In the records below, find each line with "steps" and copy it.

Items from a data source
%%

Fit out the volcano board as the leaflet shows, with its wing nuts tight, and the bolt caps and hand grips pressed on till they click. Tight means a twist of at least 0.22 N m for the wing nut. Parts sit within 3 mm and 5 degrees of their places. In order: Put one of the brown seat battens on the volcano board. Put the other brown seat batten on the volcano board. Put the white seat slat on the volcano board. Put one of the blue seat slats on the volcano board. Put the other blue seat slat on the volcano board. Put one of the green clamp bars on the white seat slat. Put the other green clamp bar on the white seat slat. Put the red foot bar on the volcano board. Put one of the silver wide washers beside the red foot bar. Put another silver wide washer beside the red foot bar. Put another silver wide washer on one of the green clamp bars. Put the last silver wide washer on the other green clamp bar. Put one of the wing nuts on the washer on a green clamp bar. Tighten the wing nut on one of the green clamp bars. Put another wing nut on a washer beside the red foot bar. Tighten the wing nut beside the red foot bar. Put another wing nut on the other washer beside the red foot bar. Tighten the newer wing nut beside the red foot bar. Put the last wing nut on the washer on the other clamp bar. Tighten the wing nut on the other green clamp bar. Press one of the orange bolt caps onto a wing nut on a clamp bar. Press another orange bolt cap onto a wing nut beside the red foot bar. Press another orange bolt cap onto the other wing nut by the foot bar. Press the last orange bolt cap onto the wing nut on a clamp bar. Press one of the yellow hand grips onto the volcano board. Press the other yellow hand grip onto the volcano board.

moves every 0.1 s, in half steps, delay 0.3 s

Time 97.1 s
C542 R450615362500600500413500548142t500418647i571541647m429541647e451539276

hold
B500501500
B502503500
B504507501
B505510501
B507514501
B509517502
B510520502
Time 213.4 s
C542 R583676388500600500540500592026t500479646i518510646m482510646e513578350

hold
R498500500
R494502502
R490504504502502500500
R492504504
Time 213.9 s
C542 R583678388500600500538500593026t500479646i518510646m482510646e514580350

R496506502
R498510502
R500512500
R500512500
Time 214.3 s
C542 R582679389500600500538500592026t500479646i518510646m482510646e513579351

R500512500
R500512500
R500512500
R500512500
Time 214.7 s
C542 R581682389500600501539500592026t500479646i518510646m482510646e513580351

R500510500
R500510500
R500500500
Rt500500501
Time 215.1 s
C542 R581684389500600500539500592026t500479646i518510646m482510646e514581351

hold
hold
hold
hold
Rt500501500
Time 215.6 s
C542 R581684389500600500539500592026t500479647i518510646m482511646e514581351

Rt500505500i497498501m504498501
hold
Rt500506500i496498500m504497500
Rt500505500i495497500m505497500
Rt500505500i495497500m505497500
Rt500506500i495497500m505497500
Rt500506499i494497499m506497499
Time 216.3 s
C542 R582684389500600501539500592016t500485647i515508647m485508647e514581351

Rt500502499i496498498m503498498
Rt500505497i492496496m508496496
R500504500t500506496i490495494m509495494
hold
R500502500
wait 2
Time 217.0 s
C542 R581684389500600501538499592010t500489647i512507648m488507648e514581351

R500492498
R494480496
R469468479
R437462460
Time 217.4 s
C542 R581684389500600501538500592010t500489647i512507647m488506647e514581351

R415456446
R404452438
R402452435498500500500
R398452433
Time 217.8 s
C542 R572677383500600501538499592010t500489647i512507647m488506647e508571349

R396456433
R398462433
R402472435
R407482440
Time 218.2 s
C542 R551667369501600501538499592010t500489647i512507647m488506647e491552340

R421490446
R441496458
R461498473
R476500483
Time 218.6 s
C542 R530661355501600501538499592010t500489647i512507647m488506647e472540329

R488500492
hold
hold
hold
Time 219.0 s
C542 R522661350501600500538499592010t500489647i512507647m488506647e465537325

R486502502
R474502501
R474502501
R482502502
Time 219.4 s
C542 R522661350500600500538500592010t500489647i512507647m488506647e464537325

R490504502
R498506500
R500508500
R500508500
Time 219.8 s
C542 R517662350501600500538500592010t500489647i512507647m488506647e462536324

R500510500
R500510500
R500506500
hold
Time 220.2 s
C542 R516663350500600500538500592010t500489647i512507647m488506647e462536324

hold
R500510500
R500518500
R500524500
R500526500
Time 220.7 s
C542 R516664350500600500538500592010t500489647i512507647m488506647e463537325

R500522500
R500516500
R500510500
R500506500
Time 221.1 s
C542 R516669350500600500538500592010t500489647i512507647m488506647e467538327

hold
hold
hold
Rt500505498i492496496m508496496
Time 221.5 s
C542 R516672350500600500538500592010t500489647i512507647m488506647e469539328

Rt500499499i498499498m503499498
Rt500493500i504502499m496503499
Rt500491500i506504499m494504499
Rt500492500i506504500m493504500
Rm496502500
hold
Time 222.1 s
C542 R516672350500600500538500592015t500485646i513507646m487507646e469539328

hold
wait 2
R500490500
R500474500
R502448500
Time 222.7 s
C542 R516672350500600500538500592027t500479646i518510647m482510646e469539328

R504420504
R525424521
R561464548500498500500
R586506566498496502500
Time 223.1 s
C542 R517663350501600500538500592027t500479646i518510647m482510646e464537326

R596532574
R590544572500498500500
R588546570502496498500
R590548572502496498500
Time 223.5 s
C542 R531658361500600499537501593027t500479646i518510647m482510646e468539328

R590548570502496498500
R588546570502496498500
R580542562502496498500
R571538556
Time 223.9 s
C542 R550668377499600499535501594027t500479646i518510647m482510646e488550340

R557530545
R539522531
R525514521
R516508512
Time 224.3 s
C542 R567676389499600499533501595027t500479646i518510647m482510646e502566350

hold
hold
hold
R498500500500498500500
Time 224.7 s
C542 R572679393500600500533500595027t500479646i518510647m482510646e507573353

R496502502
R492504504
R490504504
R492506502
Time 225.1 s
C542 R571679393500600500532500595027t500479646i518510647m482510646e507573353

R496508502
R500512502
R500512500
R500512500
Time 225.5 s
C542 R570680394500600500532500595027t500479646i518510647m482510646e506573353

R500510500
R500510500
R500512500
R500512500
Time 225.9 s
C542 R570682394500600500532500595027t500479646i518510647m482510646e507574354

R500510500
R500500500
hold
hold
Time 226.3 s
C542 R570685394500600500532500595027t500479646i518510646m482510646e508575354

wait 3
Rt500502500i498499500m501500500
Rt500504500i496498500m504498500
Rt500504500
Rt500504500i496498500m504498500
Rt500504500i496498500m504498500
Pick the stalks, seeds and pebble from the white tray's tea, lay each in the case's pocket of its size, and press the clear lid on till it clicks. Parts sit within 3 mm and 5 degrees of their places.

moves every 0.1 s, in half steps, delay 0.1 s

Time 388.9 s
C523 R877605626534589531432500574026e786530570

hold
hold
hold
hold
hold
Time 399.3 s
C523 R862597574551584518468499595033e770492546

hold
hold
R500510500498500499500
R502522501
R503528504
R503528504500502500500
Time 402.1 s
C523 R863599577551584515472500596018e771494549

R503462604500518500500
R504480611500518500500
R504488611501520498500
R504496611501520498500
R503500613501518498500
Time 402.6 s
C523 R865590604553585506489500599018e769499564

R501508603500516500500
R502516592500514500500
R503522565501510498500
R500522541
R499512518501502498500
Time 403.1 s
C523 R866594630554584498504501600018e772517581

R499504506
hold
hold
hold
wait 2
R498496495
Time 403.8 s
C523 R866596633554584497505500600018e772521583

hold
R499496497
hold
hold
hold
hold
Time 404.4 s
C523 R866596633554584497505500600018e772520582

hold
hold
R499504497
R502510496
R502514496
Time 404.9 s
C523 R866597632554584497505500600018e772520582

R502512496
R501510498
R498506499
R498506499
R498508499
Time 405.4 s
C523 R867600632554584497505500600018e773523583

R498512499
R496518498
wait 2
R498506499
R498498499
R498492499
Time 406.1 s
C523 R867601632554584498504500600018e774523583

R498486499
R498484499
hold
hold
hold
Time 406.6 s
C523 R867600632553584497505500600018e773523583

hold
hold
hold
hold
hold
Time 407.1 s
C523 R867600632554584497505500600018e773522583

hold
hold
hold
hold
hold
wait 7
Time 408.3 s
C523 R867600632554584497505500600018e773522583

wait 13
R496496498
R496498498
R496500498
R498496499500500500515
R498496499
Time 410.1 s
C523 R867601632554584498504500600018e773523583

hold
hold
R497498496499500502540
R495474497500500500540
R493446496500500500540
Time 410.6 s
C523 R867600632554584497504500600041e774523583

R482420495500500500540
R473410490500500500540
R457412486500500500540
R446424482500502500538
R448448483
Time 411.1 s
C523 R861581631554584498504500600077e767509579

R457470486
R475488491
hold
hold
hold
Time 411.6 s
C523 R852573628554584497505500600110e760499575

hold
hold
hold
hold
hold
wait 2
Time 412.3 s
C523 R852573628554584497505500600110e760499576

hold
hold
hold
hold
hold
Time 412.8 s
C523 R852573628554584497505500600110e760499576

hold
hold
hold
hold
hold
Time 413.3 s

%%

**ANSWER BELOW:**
moves every 0.1 s, in half steps, delay 0.3 s
moves every 0.1 s, in half steps, delay 0.1 s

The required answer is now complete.